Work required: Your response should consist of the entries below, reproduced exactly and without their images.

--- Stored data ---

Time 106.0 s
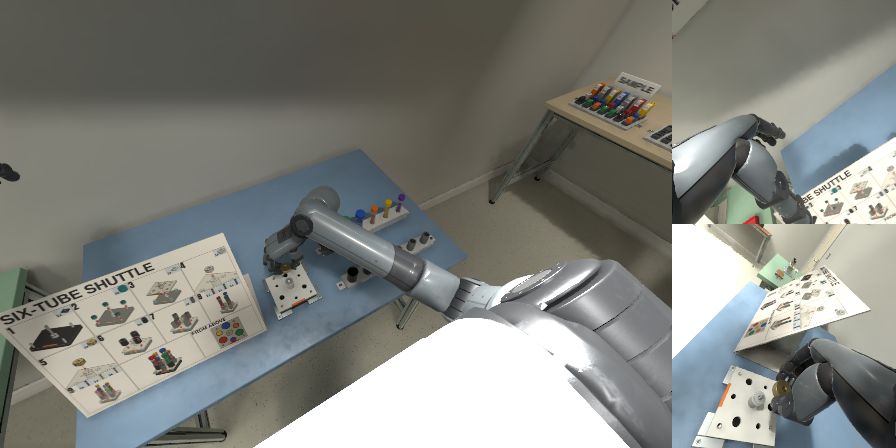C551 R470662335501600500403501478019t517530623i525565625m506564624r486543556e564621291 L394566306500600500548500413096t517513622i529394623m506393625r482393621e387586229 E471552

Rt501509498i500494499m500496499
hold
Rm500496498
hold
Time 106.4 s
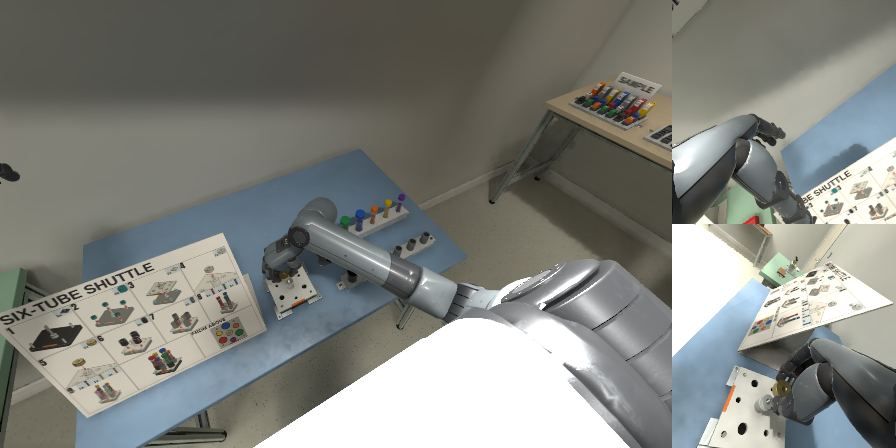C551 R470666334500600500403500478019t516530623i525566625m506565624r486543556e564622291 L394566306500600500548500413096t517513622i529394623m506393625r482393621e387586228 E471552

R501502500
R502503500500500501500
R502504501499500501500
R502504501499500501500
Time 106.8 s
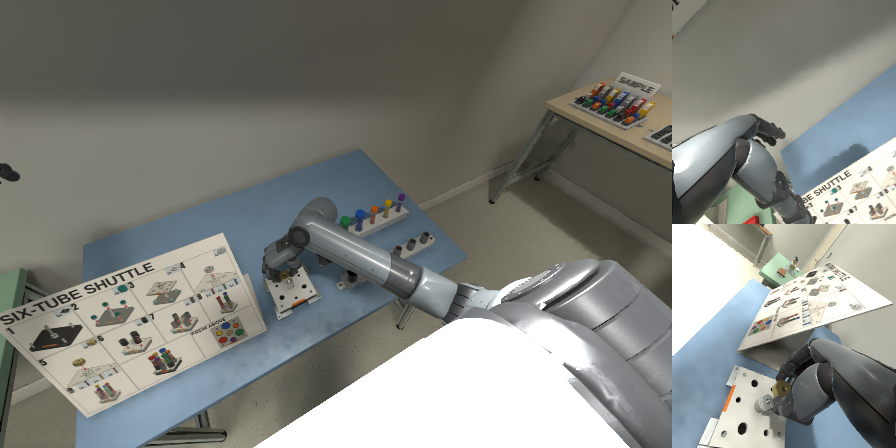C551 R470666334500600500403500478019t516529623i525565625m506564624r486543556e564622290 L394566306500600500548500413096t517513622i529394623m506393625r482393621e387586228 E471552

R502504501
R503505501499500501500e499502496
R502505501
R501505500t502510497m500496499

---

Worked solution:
Time 106.0 s
C551 R470662335501600500403501478019t517530623i525565625m506564624r486543556e564621291 L394566306500600500548500413096t517513622i529394623m506393625r482393621e387586229 E471552

Rt501509498i500494499m500496499
hold
Rm500496498
hold
Time 106.4 s
C551 R470666334500600500403500478019t516530623i525566625m506565624r486543556e564622291 L394566306500600500548500413096t517513622i529394623m506393625r482393621e387586228 E471552

R501502500
R502503500500500501500
R502504501499500501500
R502504501499500501500
Time 106.8 s
C551 R470666334500600500403500478019t516529623i525565625m506564624r486543556e564622290 L394566306500600500548500413096t517513622i529394623m506393625r482393621e387586228 E471552

R502504501
R503505501499500501500e499502496
R502505501
R501505500t502510497m500496499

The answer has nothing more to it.